75% Data Used To Train ML Models
25% Data Used To Validate ML Models
The Helios data science team received two and a half months of operational data from one machine to build a better predictive capability for the manufacturer. After some data quality cleanup, Helios data scientists performed a train-test split procedure, training their machine learning models on 75 percent of the data, and testing the validity of the predictions on the remaining 25 percent.
Results
The models predicted machine downtime with 74 percent accuracy on a 30 minute time horizon. Specifically, in the 11 days of runtime on which the machine learning models were validated, Helios accurately predicted 18 hours and 37 minutes of downtime at least 30 minutes in advance. This is a statistically significant portion of the cumulative 24 hours and 30 minutes of downtime the plant experienced in that 11-day period — a considerable increase in the plant’s predictive capability.
This advance notice of downtime empowers plant leadership to make smarter decisions to improve the reliability and uptime of their fleet, and provides better visibility into which maintenance interventions need to be prioritized at what time.
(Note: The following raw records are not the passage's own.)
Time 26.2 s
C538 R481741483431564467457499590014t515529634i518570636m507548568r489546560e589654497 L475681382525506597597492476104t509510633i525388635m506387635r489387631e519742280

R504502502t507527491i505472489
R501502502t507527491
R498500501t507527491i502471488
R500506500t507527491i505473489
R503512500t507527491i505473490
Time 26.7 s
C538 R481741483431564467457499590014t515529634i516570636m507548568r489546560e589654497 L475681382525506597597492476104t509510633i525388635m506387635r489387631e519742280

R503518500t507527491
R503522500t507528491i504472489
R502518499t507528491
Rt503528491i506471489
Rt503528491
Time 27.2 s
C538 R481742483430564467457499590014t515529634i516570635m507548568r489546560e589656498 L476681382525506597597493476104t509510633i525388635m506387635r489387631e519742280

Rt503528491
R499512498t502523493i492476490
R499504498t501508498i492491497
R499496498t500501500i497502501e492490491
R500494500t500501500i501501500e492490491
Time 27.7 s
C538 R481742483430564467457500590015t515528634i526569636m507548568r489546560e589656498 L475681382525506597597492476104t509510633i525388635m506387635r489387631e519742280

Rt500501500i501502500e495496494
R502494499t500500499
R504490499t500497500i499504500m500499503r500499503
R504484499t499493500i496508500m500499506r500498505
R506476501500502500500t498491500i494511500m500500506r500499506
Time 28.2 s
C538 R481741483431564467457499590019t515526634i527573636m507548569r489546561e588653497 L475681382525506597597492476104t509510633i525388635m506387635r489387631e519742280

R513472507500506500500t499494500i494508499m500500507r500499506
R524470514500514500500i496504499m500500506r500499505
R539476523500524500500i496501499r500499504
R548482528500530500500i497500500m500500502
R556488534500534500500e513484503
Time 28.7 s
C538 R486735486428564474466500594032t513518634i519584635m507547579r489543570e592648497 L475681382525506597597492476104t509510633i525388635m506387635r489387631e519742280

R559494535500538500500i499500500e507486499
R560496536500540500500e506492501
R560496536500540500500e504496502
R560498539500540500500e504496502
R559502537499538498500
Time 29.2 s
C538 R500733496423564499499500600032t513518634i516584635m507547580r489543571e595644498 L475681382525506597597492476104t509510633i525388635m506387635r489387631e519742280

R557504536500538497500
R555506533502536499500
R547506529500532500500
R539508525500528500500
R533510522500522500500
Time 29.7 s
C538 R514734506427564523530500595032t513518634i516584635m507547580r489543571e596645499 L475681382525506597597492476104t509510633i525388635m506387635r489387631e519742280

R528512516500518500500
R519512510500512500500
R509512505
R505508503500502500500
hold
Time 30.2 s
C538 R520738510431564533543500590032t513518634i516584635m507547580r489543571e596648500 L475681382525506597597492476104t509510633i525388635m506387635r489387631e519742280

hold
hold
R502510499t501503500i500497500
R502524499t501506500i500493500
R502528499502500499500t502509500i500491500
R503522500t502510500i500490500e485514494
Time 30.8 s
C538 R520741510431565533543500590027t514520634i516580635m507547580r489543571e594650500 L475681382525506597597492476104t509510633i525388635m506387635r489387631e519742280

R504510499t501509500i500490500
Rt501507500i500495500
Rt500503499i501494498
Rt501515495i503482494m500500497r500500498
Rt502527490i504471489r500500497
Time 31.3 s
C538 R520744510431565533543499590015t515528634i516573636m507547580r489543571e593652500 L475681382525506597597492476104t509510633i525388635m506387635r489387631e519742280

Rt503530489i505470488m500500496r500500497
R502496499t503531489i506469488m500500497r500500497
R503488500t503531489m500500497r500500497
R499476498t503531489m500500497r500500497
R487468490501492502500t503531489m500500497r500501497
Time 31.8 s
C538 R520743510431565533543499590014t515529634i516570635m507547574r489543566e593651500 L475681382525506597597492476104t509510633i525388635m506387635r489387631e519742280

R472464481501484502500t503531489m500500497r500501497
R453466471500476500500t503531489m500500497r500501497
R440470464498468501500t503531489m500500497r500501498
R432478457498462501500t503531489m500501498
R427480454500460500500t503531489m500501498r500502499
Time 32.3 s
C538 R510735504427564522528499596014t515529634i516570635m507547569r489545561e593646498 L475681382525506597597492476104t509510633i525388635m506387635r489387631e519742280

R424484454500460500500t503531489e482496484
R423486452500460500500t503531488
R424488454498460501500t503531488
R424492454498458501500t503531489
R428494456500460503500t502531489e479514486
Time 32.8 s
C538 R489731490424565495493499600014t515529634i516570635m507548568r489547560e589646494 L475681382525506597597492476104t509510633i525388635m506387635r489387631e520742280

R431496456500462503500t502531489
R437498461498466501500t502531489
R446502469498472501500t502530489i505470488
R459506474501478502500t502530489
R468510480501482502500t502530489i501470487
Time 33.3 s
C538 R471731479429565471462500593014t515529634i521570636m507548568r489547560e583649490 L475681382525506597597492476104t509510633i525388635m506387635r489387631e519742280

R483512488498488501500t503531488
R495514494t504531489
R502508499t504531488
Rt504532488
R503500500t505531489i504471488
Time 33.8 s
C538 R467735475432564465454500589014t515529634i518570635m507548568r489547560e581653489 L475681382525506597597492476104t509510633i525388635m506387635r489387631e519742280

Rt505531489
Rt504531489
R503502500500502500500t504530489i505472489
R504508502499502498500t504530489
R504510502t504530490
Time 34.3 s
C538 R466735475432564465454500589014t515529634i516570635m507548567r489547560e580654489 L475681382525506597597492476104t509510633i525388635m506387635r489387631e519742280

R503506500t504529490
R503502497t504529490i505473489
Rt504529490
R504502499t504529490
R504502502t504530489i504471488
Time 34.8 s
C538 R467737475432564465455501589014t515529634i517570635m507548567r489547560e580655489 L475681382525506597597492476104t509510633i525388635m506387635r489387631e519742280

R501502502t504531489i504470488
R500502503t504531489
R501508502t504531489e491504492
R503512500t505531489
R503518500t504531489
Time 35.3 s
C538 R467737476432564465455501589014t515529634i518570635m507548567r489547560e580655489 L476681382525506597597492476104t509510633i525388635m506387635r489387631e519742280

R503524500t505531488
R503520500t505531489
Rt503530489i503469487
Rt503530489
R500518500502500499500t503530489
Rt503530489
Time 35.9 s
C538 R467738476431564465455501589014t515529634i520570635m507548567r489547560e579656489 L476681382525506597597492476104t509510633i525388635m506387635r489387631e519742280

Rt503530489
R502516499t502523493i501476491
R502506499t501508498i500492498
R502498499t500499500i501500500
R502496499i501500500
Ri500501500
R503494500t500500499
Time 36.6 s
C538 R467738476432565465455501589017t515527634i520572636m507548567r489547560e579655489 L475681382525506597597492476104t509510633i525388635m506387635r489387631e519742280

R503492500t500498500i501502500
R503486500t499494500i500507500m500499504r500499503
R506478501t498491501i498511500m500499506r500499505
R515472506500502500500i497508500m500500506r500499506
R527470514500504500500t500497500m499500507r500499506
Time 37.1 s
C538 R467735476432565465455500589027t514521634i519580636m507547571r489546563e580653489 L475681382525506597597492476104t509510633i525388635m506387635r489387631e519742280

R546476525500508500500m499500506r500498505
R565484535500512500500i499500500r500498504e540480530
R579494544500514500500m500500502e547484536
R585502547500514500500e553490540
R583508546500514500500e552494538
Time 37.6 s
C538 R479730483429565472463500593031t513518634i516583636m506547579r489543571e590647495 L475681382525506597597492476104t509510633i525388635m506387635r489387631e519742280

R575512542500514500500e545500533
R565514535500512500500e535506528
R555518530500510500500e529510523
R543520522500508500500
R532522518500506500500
Whereas unplanned downtime results in scrambling to resource parts and labor — and can cost valuable production time — planned downtime allows plants to lower maintenance and opportunity costs. With planned downtime, plant leaders can order parts in advance, schedule maintenance resources ahead of time to avoid unnecessary overtime, and proactively move production to alternate machines. 74% Accuracy
Extrapolating the average cost of the predicted downtime in the 11-day test period (more than $18,500) over the course of a year, it can be inferred that Helios can predict downtime costing the plant around $613,000 per year with at least 30 minutes of advance notice. If the plant can mitigate just 20 percent of the downtime Helios predicts (a conservative estimate), by triaging the issue or re-routing the job to another machine, it expects to save approximately $122,000 per year from each machine. This ROI assumes the industry standard estimate of an hour of downtime costing the average box plant $1,000.